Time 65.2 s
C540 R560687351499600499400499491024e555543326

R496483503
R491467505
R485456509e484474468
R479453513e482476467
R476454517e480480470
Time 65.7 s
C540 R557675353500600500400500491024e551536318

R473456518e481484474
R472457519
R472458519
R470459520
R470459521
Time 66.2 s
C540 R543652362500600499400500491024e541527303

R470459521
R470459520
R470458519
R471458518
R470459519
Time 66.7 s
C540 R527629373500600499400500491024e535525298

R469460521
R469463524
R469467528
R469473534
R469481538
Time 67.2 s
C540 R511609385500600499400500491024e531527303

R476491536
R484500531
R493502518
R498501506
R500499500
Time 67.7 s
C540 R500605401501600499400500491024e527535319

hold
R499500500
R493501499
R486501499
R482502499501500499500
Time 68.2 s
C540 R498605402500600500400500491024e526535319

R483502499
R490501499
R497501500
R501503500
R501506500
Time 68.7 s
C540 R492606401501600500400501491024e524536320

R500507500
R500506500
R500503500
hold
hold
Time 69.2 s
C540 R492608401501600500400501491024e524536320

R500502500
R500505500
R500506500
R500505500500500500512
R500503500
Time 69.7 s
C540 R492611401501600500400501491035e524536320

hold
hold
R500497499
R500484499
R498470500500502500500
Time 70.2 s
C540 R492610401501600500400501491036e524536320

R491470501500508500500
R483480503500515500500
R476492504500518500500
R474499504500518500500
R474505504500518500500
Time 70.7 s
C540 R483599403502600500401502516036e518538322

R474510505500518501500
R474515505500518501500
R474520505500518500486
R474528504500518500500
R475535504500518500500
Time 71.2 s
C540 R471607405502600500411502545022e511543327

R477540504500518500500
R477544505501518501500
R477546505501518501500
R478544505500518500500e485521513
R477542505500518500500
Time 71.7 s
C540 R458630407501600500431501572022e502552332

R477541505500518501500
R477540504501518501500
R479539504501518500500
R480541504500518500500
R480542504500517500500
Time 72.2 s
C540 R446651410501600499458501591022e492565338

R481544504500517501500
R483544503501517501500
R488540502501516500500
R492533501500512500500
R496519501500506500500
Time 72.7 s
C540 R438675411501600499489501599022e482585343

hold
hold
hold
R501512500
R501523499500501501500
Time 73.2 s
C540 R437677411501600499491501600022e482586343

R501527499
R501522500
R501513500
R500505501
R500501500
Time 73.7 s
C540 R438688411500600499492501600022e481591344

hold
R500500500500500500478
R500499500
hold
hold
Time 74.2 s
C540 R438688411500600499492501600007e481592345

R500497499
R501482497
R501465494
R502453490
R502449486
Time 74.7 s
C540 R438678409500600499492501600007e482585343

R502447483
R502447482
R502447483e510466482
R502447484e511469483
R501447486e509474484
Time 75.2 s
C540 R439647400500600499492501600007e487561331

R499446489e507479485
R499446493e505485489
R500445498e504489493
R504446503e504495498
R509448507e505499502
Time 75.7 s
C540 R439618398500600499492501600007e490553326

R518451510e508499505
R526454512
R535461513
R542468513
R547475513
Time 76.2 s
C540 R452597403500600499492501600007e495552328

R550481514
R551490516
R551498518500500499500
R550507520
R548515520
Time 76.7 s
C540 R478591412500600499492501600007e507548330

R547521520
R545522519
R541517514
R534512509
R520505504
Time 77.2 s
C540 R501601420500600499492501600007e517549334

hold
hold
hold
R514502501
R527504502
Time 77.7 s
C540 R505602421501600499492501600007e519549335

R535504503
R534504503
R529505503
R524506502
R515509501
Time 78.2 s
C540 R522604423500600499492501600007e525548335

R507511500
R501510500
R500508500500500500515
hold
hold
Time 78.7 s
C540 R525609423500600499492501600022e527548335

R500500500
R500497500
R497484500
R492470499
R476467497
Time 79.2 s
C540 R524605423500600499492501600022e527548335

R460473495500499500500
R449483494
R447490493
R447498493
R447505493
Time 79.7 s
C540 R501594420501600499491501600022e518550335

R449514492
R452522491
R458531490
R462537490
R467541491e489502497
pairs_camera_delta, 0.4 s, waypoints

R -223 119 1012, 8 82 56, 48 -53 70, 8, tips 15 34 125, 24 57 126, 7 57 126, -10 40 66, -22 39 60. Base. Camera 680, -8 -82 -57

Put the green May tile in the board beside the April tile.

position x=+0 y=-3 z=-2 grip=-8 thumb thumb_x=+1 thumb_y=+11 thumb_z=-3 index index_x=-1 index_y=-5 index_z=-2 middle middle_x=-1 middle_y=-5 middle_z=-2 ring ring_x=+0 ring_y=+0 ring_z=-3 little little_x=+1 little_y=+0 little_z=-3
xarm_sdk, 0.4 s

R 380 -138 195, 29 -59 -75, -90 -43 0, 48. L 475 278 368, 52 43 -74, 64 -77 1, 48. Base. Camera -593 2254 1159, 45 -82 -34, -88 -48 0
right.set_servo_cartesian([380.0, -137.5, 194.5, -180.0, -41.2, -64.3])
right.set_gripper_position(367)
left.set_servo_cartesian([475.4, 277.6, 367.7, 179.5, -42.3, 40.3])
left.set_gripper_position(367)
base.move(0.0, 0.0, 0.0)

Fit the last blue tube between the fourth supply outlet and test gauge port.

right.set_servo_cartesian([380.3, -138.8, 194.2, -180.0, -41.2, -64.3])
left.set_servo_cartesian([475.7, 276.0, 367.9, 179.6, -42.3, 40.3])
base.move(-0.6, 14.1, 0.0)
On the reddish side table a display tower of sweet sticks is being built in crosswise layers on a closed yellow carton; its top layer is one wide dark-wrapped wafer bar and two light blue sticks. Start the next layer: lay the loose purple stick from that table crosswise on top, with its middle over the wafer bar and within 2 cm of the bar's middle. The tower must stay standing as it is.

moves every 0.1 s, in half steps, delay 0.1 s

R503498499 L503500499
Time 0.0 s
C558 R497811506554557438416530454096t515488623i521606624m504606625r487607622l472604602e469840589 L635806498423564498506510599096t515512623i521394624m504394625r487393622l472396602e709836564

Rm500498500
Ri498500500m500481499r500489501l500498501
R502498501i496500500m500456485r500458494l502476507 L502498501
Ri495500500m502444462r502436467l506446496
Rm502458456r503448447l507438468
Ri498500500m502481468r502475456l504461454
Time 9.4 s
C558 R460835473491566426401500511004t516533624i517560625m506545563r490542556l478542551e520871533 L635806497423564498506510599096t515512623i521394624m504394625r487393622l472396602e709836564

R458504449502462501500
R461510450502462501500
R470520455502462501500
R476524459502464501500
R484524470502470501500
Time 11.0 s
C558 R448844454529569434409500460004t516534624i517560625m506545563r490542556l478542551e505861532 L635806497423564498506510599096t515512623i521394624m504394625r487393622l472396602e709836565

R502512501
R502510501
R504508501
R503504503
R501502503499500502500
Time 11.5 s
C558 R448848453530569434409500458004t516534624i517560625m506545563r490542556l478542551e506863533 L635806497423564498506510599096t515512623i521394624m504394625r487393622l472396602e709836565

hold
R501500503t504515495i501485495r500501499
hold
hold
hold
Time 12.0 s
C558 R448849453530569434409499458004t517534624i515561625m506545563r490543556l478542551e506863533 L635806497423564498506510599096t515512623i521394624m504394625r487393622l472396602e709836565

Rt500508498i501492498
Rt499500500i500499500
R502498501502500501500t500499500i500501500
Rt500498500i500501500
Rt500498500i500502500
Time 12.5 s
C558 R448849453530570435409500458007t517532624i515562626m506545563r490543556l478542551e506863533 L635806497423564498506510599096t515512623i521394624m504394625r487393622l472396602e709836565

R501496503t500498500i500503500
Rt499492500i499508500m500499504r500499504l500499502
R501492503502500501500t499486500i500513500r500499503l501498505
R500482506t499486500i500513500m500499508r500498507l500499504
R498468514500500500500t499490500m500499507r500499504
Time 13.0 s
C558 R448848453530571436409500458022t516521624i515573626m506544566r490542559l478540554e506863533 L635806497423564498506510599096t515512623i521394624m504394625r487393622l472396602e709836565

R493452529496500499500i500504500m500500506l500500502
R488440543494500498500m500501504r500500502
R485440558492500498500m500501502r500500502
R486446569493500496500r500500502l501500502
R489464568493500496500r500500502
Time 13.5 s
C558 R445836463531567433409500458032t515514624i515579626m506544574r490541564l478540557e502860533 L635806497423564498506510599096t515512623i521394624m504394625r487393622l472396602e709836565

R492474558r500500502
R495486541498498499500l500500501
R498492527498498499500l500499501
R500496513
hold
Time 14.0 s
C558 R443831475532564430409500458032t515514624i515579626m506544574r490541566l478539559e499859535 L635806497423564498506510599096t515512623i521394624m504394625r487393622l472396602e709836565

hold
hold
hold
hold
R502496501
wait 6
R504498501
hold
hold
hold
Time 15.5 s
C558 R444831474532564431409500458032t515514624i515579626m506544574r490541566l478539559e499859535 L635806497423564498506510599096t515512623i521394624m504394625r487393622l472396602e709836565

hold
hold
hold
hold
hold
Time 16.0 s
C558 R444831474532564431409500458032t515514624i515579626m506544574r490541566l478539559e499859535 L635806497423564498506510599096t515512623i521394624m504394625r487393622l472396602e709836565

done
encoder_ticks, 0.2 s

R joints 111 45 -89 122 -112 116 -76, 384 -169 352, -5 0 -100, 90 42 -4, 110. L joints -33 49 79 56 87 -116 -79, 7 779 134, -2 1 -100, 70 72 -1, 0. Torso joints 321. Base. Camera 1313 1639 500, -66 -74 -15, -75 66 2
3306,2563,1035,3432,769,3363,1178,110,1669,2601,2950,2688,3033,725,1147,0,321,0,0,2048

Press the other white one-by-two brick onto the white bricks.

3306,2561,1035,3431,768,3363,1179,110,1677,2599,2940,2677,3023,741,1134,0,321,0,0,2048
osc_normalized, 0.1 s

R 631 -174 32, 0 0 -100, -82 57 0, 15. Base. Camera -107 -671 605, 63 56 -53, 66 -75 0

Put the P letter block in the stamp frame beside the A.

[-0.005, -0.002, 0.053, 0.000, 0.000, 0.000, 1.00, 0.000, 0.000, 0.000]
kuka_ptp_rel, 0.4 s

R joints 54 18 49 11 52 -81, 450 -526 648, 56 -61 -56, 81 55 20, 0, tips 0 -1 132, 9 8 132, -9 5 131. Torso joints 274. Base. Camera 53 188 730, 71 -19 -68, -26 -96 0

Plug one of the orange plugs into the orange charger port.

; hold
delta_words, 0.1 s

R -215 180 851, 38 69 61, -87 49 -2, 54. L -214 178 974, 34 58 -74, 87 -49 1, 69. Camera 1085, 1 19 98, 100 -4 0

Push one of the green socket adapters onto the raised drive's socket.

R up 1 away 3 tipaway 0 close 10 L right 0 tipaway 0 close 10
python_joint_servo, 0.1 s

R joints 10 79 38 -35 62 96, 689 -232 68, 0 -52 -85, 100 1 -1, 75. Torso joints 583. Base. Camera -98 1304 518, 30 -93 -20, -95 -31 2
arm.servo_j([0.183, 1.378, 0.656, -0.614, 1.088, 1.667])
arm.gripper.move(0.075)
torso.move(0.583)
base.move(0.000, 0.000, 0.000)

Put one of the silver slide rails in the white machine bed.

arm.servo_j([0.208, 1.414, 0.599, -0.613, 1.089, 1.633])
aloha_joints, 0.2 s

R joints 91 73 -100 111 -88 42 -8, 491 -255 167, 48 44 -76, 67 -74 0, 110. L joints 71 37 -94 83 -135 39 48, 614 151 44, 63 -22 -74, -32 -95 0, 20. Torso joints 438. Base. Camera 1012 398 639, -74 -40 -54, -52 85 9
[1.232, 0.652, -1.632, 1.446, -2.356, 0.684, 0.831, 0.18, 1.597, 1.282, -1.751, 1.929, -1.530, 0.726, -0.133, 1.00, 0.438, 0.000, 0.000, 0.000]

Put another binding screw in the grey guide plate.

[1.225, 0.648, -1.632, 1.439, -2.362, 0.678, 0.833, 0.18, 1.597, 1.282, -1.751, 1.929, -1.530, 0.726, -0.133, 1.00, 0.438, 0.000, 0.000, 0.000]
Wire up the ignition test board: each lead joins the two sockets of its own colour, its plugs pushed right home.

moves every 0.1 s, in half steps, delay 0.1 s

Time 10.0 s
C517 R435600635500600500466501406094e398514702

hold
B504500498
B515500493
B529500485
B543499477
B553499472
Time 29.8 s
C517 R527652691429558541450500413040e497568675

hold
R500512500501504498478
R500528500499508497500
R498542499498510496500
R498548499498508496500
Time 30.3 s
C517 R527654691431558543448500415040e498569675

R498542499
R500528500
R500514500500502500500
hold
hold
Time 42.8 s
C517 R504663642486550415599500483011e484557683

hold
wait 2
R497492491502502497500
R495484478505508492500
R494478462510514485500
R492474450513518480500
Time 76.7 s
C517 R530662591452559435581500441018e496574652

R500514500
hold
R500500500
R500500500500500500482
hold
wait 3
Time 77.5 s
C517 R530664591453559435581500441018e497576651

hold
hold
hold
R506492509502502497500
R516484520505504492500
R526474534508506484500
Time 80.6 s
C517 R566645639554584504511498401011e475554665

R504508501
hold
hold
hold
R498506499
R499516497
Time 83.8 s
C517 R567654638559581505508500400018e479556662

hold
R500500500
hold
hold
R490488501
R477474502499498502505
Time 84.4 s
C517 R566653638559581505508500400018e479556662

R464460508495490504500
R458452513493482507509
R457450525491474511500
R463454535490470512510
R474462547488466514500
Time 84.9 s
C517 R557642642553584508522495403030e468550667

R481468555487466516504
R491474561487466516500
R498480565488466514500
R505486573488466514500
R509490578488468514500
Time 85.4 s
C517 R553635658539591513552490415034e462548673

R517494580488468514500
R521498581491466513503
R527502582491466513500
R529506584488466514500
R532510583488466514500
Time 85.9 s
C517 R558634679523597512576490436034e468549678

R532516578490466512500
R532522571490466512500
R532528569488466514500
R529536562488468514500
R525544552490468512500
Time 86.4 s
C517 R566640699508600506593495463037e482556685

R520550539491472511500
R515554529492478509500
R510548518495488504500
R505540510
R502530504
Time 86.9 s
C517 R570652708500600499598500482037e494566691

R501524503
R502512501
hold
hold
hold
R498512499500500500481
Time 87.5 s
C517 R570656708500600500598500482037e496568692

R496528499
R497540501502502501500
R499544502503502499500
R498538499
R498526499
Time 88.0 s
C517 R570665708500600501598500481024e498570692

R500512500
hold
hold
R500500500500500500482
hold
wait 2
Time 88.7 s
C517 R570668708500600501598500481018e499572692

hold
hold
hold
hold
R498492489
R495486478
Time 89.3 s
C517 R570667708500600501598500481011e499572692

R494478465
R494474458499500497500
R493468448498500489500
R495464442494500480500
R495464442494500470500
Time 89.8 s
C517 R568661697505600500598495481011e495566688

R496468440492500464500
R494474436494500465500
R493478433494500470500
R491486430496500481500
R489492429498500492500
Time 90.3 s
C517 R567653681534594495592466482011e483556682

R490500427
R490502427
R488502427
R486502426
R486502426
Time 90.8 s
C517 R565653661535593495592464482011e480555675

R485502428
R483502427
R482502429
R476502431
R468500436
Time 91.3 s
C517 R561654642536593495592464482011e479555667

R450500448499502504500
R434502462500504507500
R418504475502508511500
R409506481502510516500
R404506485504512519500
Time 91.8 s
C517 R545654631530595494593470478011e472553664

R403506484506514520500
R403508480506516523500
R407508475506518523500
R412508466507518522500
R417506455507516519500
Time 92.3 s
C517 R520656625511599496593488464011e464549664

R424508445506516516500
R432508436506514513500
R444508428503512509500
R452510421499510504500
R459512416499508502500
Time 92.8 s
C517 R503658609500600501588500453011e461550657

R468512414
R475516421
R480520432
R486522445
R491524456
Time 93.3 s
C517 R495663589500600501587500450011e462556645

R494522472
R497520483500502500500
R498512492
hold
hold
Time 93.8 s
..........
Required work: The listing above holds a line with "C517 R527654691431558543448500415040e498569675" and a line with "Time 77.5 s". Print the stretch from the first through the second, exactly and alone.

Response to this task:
C517 R527654691431558543448500415040e498569675

R498542499
R500528500
R500514500500502500500
hold
hold
Time 42.8 s
C517 R504663642486550415599500483011e484557683

hold
wait 2
R497492491502502497500
R495484478505508492500
R494478462510514485500
R492474450513518480500
Time 76.7 s
C517 R530662591452559435581500441018e496574652

R500514500
hold
R500500500
R500500500500500500482
hold
wait 3
Time 77.5 s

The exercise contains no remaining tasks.